Après l’entracte, place au chant français avec le duo de l’Acte II de Samson et Dalila de Camille Saint-Saëns, En ces lieux, malgré moi, m'ont ramené mes pas, où Roberto Alagna compose le plus exceptionnel Samson qu’on ait pu découvrir à ce jour : tragédien au français impeccable et puissance vocale idéale du ténor héroïque. On regrette que ce fleuron de l’opéra français ne soit quasiment plus donné et que la seule production l’unissant à Marie-Nicole Lemieux ait été annulée. Pour l’occasion, Iryna Zhytynska a troqué sa très austère robe sombre, moirée de gris anthracite, pour une robe vert opaline plissée à l’antique, censée mieux représenter la prêtresse de Dagon. Elle est à l’aise en Dalila et fait succomber son Roberto-Samson sans difficultés par un Mon cœur s’ouvre à ta voix d’anthologie. Les deux chanteurs se plaisent à jouer leurs rôles avec entrain et à 360 degrés. Ainsi le public, qu’il soit de face, de côté ou dos à la scène, profite-t-il à son tour de cette prestation, constatant les aléas de la spatialisation du son.

Après l’Intermezzo du Dernier jour d’un condamné composé par son frère David Alagnaen 2007, notre ténor national attaque l’air de bravoure du Condamné avec vaillance et intériorité. Le texte de Victor Hugo est exacerbé et magnifié par cette musique de style postromantique.
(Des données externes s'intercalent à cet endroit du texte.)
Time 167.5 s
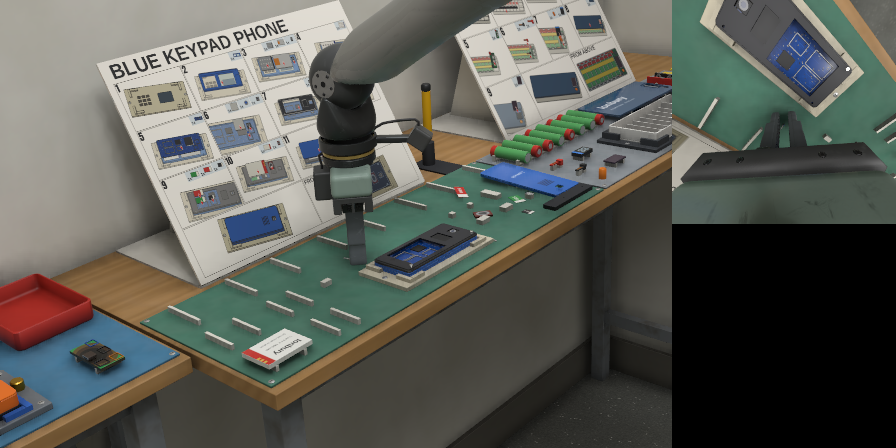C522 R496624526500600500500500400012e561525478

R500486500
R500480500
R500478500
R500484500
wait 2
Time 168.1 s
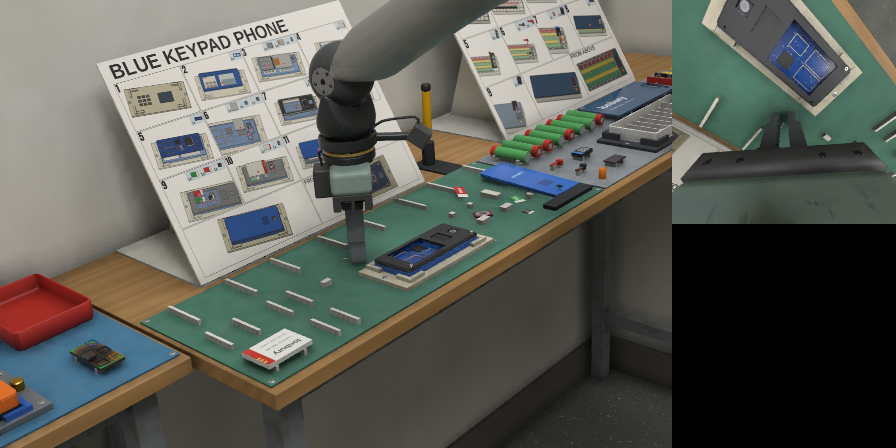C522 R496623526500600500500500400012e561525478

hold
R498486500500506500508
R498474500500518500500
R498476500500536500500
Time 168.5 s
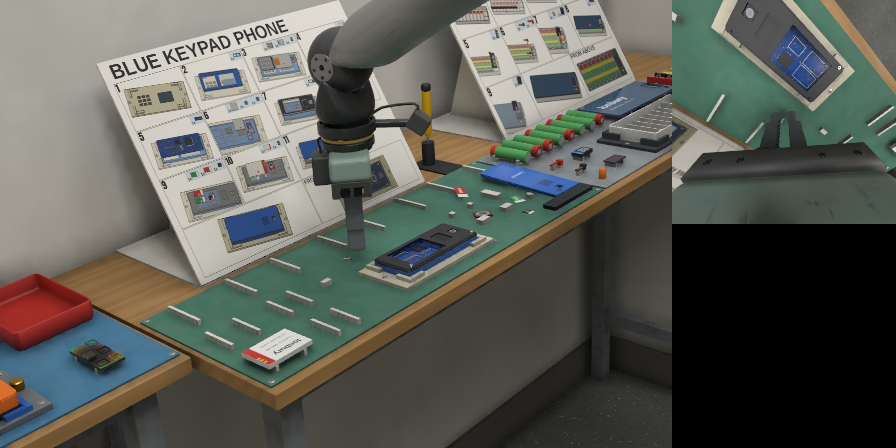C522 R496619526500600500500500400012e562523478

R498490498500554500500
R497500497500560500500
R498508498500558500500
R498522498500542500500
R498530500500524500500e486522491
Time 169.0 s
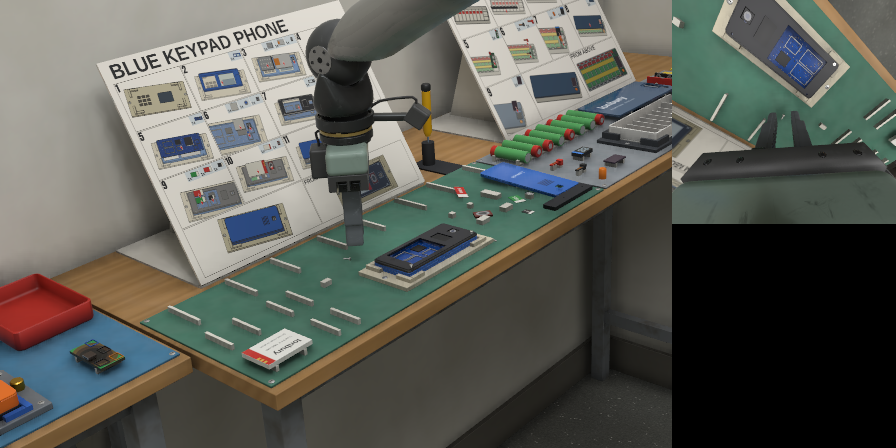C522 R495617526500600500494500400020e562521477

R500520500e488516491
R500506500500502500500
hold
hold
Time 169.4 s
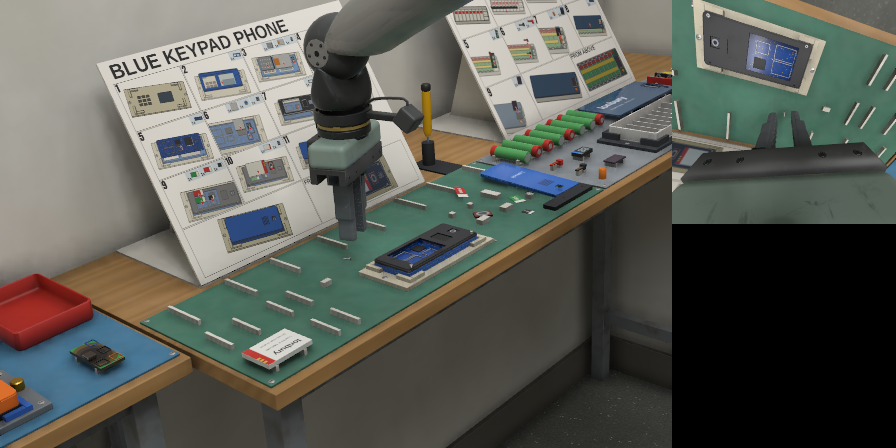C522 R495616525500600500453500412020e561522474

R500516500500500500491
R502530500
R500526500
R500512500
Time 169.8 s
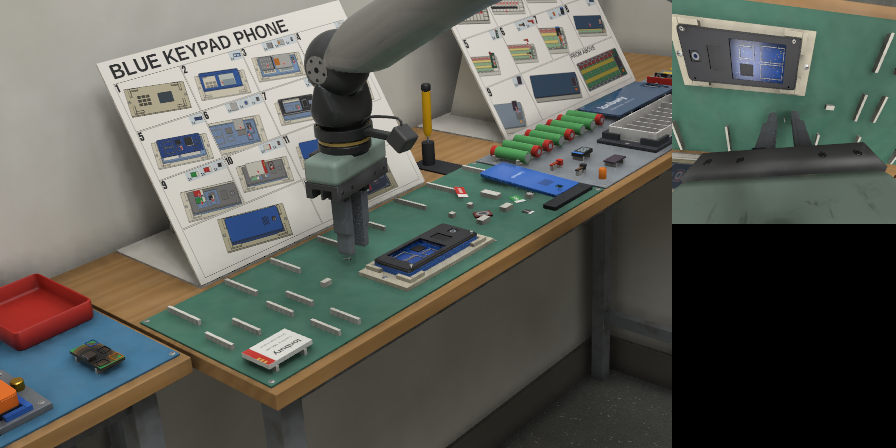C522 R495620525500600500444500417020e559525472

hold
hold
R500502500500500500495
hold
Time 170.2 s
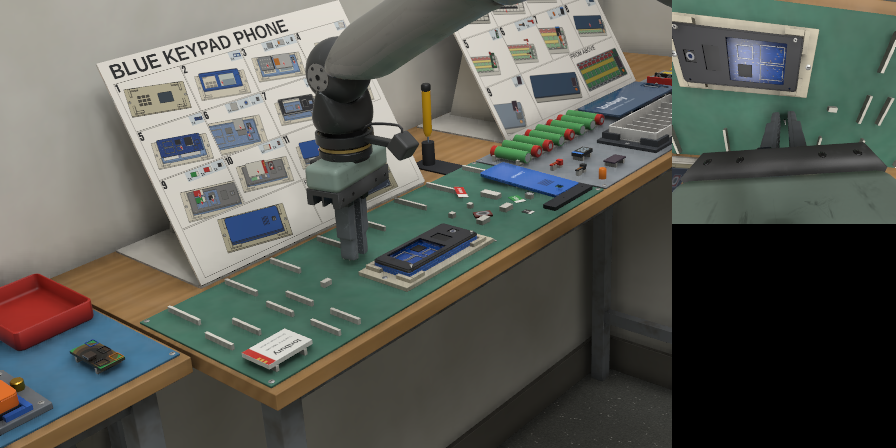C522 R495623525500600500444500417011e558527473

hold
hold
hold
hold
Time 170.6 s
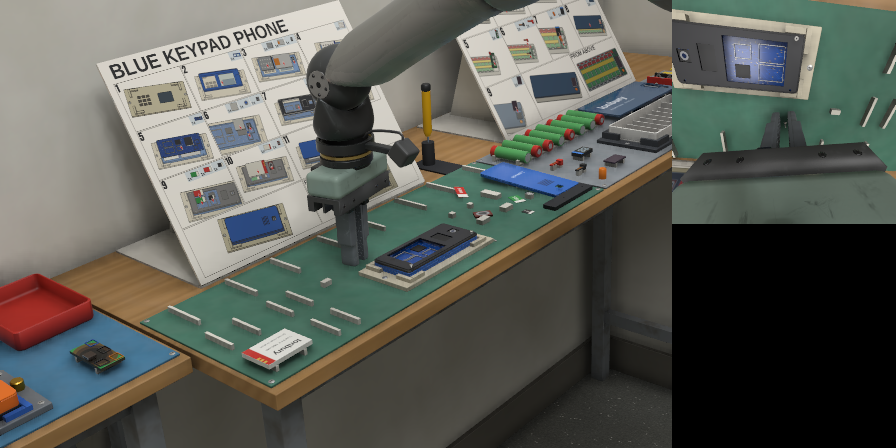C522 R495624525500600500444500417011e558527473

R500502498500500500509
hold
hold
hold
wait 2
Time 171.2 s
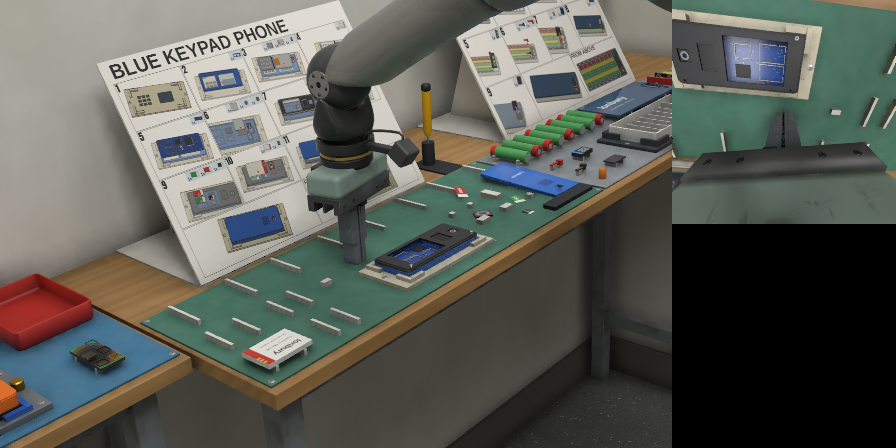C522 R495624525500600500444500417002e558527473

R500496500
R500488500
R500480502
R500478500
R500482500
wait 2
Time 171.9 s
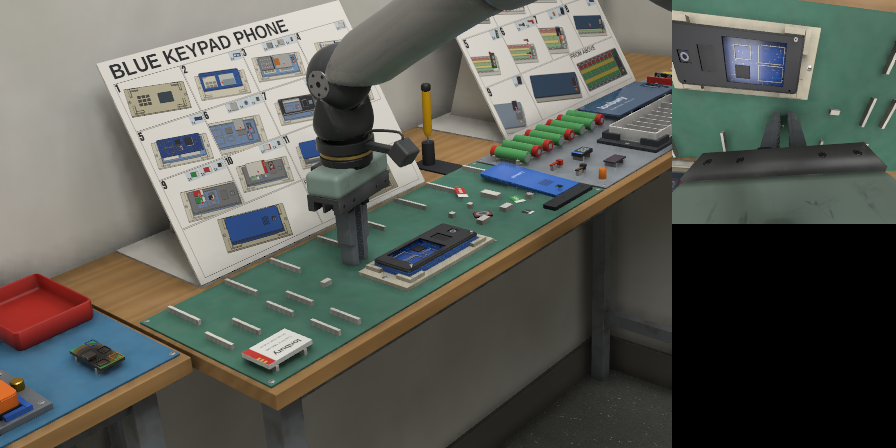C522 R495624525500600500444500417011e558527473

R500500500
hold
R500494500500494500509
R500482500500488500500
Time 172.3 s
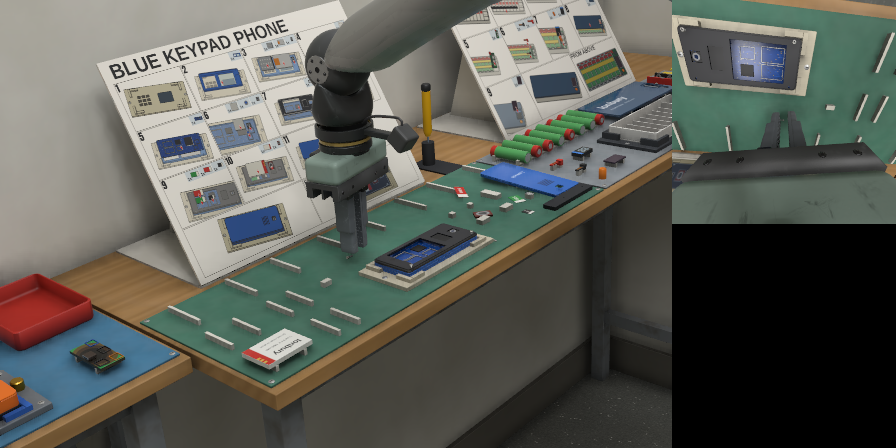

Enfin, pour conclure, le duo final de l’Acte IV de Carmen est un must, parfaitement interprété, qui déclenche un tonnerre d’applaudissements bien mérités.

Pour remercier un public en délire, cinq bis très originaux sont offerts. Tout d’abord, celui de Marina et de Dimitri de Boris Godounov de Moussorgski, suivi d’une chanson ukrainienne égrillarde, chantée par une Irina fort espiègle, puis de Senza nisciuno, le poignant air napolitain d’Ernesto De Curtis, revisité par un torride Roberto, enfin l’inattendu duo de la mule de La Périchole d’Offenbach et, pour ravir un public aux anges, la reprise du duo de Boris.